\[ P(x)=x^{4}+9 x^{3}+17 x^{2}-9 x-18 \] Write the polynomial in factored form. \( P(x)=\square \)

To factor the polynomial   P(x) = x⁴ + 9x³ + 17x² – 9x – 18 follow these steps: 1. Find a root by testing small integers. Try x = 1:   P(1) = 1 + 9 + 17 – 9 – 18 = 0 Since P(1) = 0, (x – 1) is a factor. 2. Divide P(x) by (x – 1). Using synthetic division with coefficients 1, 9, 17, –9, –18:   • Bring down 1.   • Multiply 1 by 1 and add to 9 to get 10.   • Multiply 10 by 1 and add to 17 to get 27.   • Multiply 27 by 1 and add to –9 to get 18.   • Multiply 18 by 1 and add to –18 to get 0. The quotient is x³ + 10x² + 27x + 18. 3. Factor the cubic quotient: x³ + 10x² + 27x + 18. Test x = –1:   (–1)³ + 10(–1)² + 27(–1) + 18 = –1 + 10 – 27 + 18 = 0 So, (x + 1) is a factor.
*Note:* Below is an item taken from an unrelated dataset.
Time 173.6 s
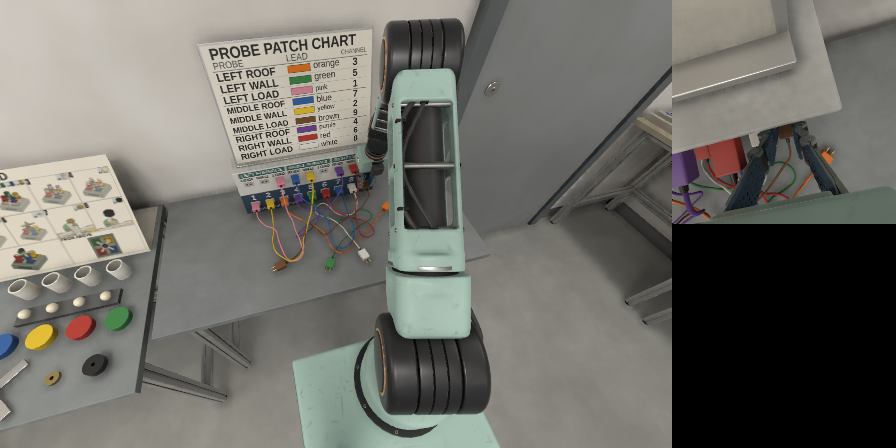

Using synthetic division for the cubic with root –1 (coefficients: 1, 10, 27, 18):   • Bring down 1.   • Multiply 1 by –1 and add to 10 to get 9.   • Multiply 9 by –1 and add to 27 to get 18.   • Multiply 18 by –1 and add to 18 to get 0. The quadratic quotient is x² + 9x + 18. 4. Factor the quadratic: x² + 9x + 18 factors as (x + 3)(x + 6) because 3 + 6 = 9 and 3 · 6 = 18. 5. Combine all factors:   P(x) = (x – 1)(x + 1)(x + 3)(x + 6). Thus, the factored form of the polynomial is:   P(x) = (x – 1)(x + 1)(x + 3)(x + 6).